Falando sério: Penso que o problema é geral. Meu rádio portátil funciona muito bem na parte de cima do meu sobrado, na parte debaixo, preciso levantar a antena telescópica. Pode?... Antes, em cima ou em baixo ele funcionava legal.
O meu moderno relógio TELEFUNKEN - ahahahaaaa - ainda funciona bem, mas poucas estações entram sem estática,hoje em dia.
É tanta parafernália eletrônica que vozes e músicas ficam presas no trânsito do éter.
Saudade daqueles velhos trambolhos de cabeceira que funcionavam em ondas curtas, médias e longas; em ondas tropicais...
Estamos em plena falência da comunicação.
Abração, Brrrrrrrrrr, twit, brrrrrrr! (desculpe a estática) brrrr, zuuuimmmmm, proffffssssss!...
Natale.
Saidenberg, acho que sou uma privilegiada, ainda não sofro com zumbidos e as maquinas desta casa estão em perfeita ordem. Zumbido mesmo vem da rua, quando venta até ou algum maluquete, na sua maquina volante, coloca o som para o bairro ouvir, aí não há como segurar tal zumbido nas portas, janelas, vidraças etc. Muito divertido seu texto.
Muito obrigado. Ruídos paulistanos são horríveis, mas creio ter a achado a solução: o negócio é escrever sobre eles.
Foi só enviar este texto, e o terrível zumbido parou, como por encanto.
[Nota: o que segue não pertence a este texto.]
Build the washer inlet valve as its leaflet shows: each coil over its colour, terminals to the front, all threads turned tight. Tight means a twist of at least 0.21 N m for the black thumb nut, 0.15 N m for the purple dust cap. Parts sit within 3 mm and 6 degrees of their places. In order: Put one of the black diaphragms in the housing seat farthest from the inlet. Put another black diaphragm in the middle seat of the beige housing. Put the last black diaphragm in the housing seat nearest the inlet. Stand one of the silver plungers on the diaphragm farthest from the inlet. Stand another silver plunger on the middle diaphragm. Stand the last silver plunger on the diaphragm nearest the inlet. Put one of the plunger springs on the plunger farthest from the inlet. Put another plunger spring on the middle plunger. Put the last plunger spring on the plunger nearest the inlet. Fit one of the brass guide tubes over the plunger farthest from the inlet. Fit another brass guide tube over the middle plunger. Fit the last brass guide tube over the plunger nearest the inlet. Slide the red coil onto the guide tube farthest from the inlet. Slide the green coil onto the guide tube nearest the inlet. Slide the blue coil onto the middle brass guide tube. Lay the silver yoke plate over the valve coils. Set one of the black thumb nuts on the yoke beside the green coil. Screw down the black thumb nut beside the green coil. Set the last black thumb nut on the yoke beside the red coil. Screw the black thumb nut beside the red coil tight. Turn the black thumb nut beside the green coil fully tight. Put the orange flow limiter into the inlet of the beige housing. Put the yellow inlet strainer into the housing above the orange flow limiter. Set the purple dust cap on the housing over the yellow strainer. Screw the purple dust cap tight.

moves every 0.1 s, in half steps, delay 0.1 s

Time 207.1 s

Agora, na Santa Paz...
Uma amiga que mora no Brooklin, onde morei por 36 anos, disse que a torre da embratel, tambem faz ruidos no radio e TV.
LuiZ, não Zombas do Zumbido pois a Zona de Zimbabue Zerou o Zangado Zé Zarrolho, Zombando do Zeferino, uZeiro e veZeiro do vaZo Zincado do Zico.
Desculpe, Saidenberg, não resisti ao abusar de seu espaço e me acomodar em dar vasão a minha curiosidade pra saber quantas vezes se usa a letra "Z" numa frase.
Sua crônica está deliciosa, divetida e vc acaba de me lembrar sobre uma ocorrência de várias dezenas de anos atrás que ocorreu comigo e que até agora ninguém me deu uma explicação cabível sobre a questão. Vou contar num próximo texto. Parabéns.
Modesto
Conte mesmo, Modesto.
Ao som de cadê Zazá...
Um velho amigo contou-me tb algo muito estranho, quando voltou a S. Paulo pela morte de sua mãe, com 96anos. Hospedou-se na velha casa dela, e por diversas vezes o rádio ligava sozinho! Tô fora! Abraços.
Seu texto me remeteu a Guimarães Rosa: "O caboclo que houve o vento bater no buritizal. O caboclo que conhece o boi pelo resfolegar da madrugada porque dizia:- NA VIDA NUNCA HÁ SILÊNCIO”.É que enquantoo caboclo caminha, racha a mamona no sertão. O calango chispa rápido, o bem-te-vi canta lá no chapadão e a planta continua nascendo, crescendo,florindo, frutificando,para a messe fantástica que ele tão pouco conhece. Adorei o seu olhar transformadoem belas palavras. Parabéns!